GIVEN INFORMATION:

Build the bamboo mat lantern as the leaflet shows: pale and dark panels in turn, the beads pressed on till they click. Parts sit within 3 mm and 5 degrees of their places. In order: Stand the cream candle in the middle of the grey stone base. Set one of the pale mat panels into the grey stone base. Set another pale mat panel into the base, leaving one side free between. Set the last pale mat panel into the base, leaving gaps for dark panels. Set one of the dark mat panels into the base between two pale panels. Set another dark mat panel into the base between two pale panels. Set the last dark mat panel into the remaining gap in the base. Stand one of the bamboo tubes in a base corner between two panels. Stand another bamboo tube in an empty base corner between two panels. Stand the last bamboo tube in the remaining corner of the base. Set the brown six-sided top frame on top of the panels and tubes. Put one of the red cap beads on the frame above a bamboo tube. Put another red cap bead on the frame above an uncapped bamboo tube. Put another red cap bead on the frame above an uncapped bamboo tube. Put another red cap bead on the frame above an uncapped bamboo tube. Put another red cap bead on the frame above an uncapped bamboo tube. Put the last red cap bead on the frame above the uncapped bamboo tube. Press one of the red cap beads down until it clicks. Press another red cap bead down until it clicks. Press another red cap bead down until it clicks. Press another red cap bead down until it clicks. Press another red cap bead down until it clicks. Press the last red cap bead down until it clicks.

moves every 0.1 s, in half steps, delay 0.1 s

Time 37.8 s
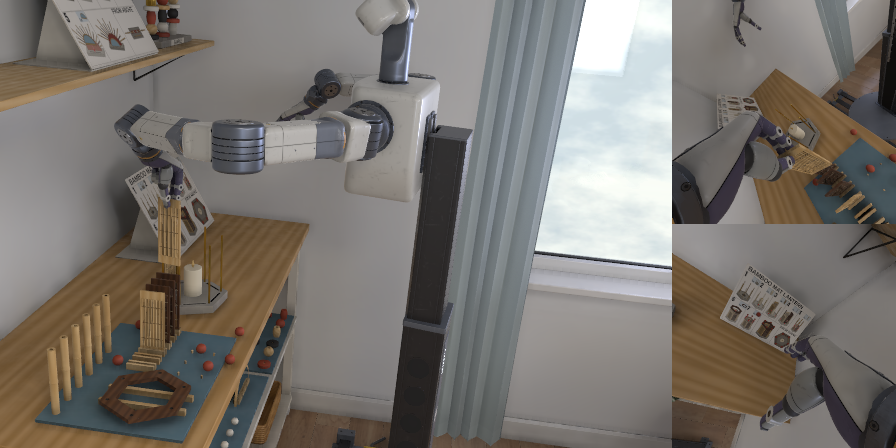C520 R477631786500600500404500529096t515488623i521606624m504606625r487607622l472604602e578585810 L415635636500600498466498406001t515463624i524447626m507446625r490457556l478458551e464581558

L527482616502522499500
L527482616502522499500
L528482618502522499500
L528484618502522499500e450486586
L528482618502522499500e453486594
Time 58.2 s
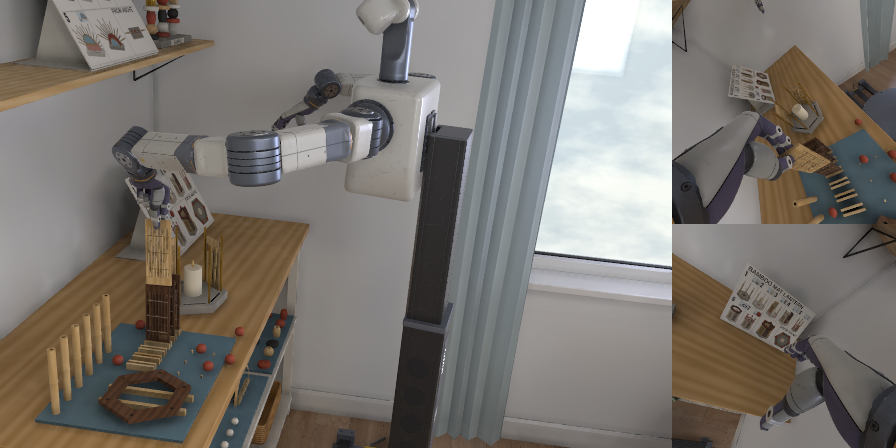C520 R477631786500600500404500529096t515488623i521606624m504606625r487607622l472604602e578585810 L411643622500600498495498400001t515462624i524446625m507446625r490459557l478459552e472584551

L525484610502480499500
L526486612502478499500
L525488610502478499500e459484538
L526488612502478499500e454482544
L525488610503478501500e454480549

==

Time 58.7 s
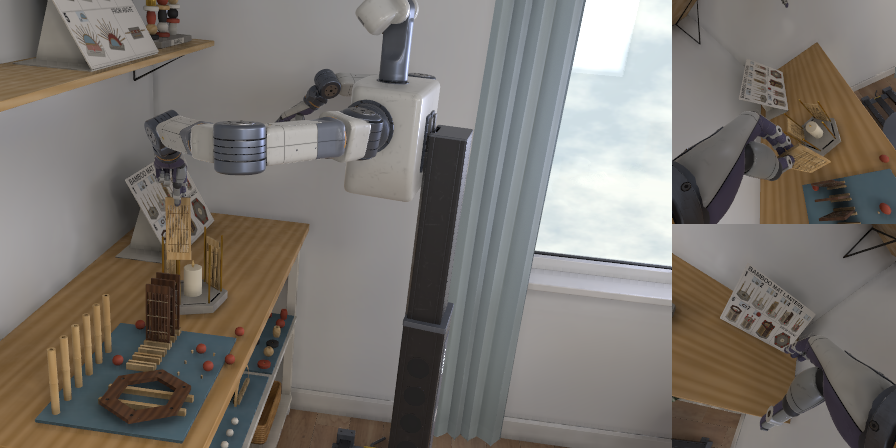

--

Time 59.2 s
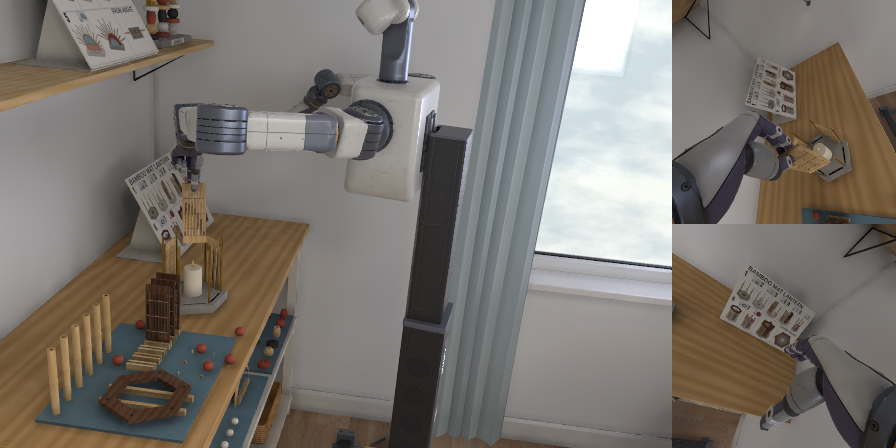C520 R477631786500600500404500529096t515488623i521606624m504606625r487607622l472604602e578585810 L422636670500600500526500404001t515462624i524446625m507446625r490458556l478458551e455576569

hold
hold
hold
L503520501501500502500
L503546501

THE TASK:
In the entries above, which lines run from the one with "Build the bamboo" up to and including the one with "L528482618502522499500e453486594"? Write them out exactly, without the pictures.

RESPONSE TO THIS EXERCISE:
Build the bamboo mat lantern as the leaflet shows: pale and dark panels in turn, the beads pressed on till they click. Parts sit within 3 mm and 5 degrees of their places. In order: Stand the cream candle in the middle of the grey stone base. Set one of the pale mat panels into the grey stone base. Set another pale mat panel into the base, leaving one side free between. Set the last pale mat panel into the base, leaving gaps for dark panels. Set one of the dark mat panels into the base between two pale panels. Set another dark mat panel into the base between two pale panels. Set the last dark mat panel into the remaining gap in the base. Stand one of the bamboo tubes in a base corner between two panels. Stand another bamboo tube in an empty base corner between two panels. Stand the last bamboo tube in the remaining corner of the base. Set the brown six-sided top frame on top of the panels and tubes. Put one of the red cap beads on the frame above a bamboo tube. Put another red cap bead on the frame above an uncapped bamboo tube. Put another red cap bead on the frame above an uncapped bamboo tube. Put another red cap bead on the frame above an uncapped bamboo tube. Put another red cap bead on the frame above an uncapped bamboo tube. Put the last red cap bead on the frame above the uncapped bamboo tube. Press one of the red cap beads down until it clicks. Press another red cap bead down until it clicks. Press another red cap bead down until it clicks. Press another red cap bead down until it clicks. Press another red cap bead down until it clicks. Press the last red cap bead down until it clicks.

moves every 0.1 s, in half steps, delay 0.1 s

Time 37.8 s
C520 R477631786500600500404500529096t515488623i521606624m504606625r487607622l472604602e578585810 L415635636500600498466498406001t515463624i524447626m507446625r490457556l478458551e464581558

L527482616502522499500
L527482616502522499500
L528482618502522499500
L528484618502522499500e450486586
L528482618502522499500e453486594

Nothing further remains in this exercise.